Generation of Gsdma KO mice

We used the ploxFNFDT vector containing the floxed PGK-Neo-poly-A cassette, PGK-DTA-poly-A cassette, and two loxP sites that would enable global deletion of the Gsdma cluster genes in a future study. To construct the targeting vector, a 5.5-kb long arm containing exon 4–8, a 2.8-kb short arm composed of three DNA fragments containing exon 1–3 cloned from BAC RP23-395E DNA, and a LacZ-poly-A fragment were cloned from pCMV SPORT-βgal (Invitrogen Japan, Tokyo, Japan) by polymerase chain reaction (PCR). These DNA fragments were subcloned into the ploxFNFDT vector. To trace the expression of the Gsdma gene, the LacZ-poly-A fragment was inserted at the start codon in exon 2. This insertion disrupts the expression of the endogenous Gsdma gene but allows the expression of the LacZ gene controlled by the intact promoter activity of Gsdma. The targeting vector was linearized with I-Sce I and electroporated into TT2 embryonic stem (ES) cells, which are derived from a (B6 × CBA/J)F1 mouse (Yagi et al. 1993). G418-resistant ES cell clones were selected for homologous recombination by PCR and Southern blot analysis.

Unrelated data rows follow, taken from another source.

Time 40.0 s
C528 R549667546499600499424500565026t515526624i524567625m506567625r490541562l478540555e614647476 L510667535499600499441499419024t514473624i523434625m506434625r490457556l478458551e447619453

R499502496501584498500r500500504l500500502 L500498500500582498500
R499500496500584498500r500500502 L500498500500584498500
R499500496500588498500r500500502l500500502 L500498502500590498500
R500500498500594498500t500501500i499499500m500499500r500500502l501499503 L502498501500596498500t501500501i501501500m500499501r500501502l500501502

Positive clones were aggregated with eight-cell embryos from ICR mice and transplanted into surrogate females. Male chimeras were mated with B6 females. Germline transmission of the targeting allele was confirmed by Southern blot analysis and PCR using the primer pairs: P1, 5′-AAATGGAGGGTGCAAACAAG-3′; and P2, 5′-GGGTCGTCAAGACCTGGTAA-3′. A digoxigenin-labeled probe for Southern blot analysis was synthesized by PCR using the primer pairs: F, 5′-GGATTGTGGTGGTAACGGTAG-3′; and R, 5′-CAGGACATCTTTGGGGAGTGC-3′. Signal was detected using alkaline phosphatase−conjugated antidigoxigenin antibody and CDP Star according to the manufacturer’s protocol (Roche Diagnostics Japan, Tokyo, Japan). Heterozygous mice were maintained by repeating backcrosses onto B6. We analyzed KO mice at N5 generations.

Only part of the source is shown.